Ingredients
Equipment
Method
- Preheat the oven to 350°F.
- In a food processor, combine the onion, garlic, and parsley. Pulse a few times until the mixture is a fine chop.
- In a large bowl, combine the beef, turkey, onion mixture, Panko, parmesan, milk, egg, Italian seasoning, and a teaspoon of coarse salt. Grind a little bit of black pepper right on in. Mix with your hands until all the ingredients are fully combined.
- Transfer the mixture to a flat surface and shape into a loaf. Gently place the loaf in the center of a casserole dish and carefully pour the crushed tomatoes around it. Brush the tomatoes over the top of the loaf. Sprinkle the tomatoes with a little salt.

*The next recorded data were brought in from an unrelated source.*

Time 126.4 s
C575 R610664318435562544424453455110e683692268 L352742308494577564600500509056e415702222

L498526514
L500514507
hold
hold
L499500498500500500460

- Bake for 1 hour and 15 minutes.
- In the meantime, boil the angel hair until al dente, just about 5 minutes (or less!), drain and toss with the 2 tablespoons of extra-virgin olive oil. Season with a pinch of salt as well.
- Slice and serve the meatloaf with the pasta, and a good spoonful of the bright tomato sauce! Garnish with parsley and parmesan.
Notes
This meatloaf can be made ahead of time and reheated before serving. Store any leftovers in an airtight container in the refrigerator for up to 3 days.